Betreff: „Tahsins Beschneidungsfest“



Sehr geehrte Damen und Herren,

wie ich Ihrer Programmankündigung entnehme, planen sie für den 19. Januar die Ausstrahlung der Sendung „Tahsins Beschneidungsfest“  Diese Sendung ist aus mehrerlei Hinsicht mehr als problematisch!

Am 12. Dezember 2012 beschloss der deutsche Bundestag, entgegen einer Bevölkerungsmehrheit, die Beschneidung von Jungen straffrei zu stellen (§ 1631 d BGB). Eine zum größten Teil fundierte und fern von genereller Religionsablehnung, Antisemitismus und Antiislamismus geführte öffentliche Diskussion wurde vom Bundestag und der Ethikkommission des Bundestages ignoriert. Seit dem ist viel passiert, unter anderem das strafrechtliche Verbot der Verstümmelung weiblicher Genitalien (§226 a StGB).

Dieses und andere Ereignisse haben die Diskussion um männliche Beschneidung/Genitalverstümmelung bis heute nicht zum Erliegen gebracht. So gibt es z B. diverse Stellungnahmen vom „Bundesverband der Kinder- und Jugendärzte“ der die Beschneidung von Jungen rundweg ablehnt [1]. Aber auch auf die gleichwertige Funktion der Penisvorhaut und der Klitorisvorhaut wird hingewiesen [2].


Nicht nur aus dem Bereich der Ärzteschaft wird die Gesetzesregelung bedenklich gesehen. Neben Prof. Holm Putzke [3], der mit seiner Festschrift durch das Kölner Urteil bekannt wurde, haben sich, besonders nach Einführung von § 226 a StGB, diverse namhafte deutsche Rechtsgelehrte zu Wort gemeldet:
-          Rheinhard Merkel (Prof. für Strafrecht und Rechtsphilosophie, Uni Hamburg) [4]
-          Tonio Walter (Prof. für Strafrecht, Uni Regensburg, Richter OLG Nürnberg) [5]
-          Prof. Dr. Dr. Joseph Isensee (Staatsrecht) [6]
-          Prof. Dr. Thomas Fischer (Richter am BGH) [7]
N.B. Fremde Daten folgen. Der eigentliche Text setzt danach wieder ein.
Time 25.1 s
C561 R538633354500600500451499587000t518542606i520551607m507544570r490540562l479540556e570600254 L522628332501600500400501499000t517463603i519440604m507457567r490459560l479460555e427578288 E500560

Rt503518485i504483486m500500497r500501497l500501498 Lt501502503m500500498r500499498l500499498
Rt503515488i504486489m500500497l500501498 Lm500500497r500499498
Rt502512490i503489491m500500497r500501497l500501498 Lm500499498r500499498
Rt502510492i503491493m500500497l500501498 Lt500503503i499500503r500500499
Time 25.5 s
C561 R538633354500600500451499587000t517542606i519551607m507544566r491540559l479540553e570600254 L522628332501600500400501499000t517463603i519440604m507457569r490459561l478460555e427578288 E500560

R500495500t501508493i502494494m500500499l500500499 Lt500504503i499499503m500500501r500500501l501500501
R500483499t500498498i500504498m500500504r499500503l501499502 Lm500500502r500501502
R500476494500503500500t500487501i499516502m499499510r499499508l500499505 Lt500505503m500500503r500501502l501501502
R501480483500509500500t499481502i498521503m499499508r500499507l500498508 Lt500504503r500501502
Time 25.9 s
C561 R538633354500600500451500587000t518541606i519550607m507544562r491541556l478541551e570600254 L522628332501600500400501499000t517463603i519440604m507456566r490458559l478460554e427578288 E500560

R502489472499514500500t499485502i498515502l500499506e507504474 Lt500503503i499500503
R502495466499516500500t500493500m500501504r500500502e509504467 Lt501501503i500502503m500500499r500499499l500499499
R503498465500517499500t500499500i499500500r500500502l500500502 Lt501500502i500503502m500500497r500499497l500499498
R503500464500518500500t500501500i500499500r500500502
Um nur einige Beispiele zu nennen. Eine umfangreiche Liste von juristischen Kommentaren findet sich auf der Seite von Holm-Putzke [8]

Aber auch Betroffene, die durch die Beschneidung ihrer körperlichen Integrität beraubt wurden, haben bis heute keine Stimme erhalten und wurden, im Gegensatz zu Religionsvertretern, nicht vor dem Ethikrat gehört. Neben dem Verlust „von einem Stück überflüssiger Haut“ werden auch Nervenzellen entfernt, die für sexuelle Praktiken wichtig sind, die Schutzfunktion der Eichel geht komplett verloren. Es gibt also neben medizinischen und rechtlichen Aspekten auch moralische, sowie pers. Schicksale, die bisher in einer öffentlich geführten Diskussion fast komplett ausgeblendet wurden.

So sehr ich Projekte begrüße die unseren Kindern die Sitten und Gebräuche der verschiedenen (in Deutschland lebenden) Religionen und ethnischen Gruppen bekannt machen, so sehr muss ich diese Sendung ablehnen, denn sie stellt sich gegen jegliche erzieherische Prinzipien. Vor allem wenn sie selbst schreiben: der kleine Tahsins hat Angst vor der Spritze. Natürlich haben Kinder Angst, ebenso haben sie Angst vorm ersten Schultag, es ist jedoch an uns Erwachsenen und an unserer Gesellschaft die Kinder vor diesen Ängsten soweit es geht zu schützen. Durch Geschenke und auf einem Thron sitzen ist dies mit Sicherheit nicht getan. Das Kind, das ja angeblich nach dieser Prozedur ein Mann ist, wird als Projektionsfläche der Wünsche der Eltern hingestellt, und wenn es dann noch Geschenke gibt, dann ist alles gut.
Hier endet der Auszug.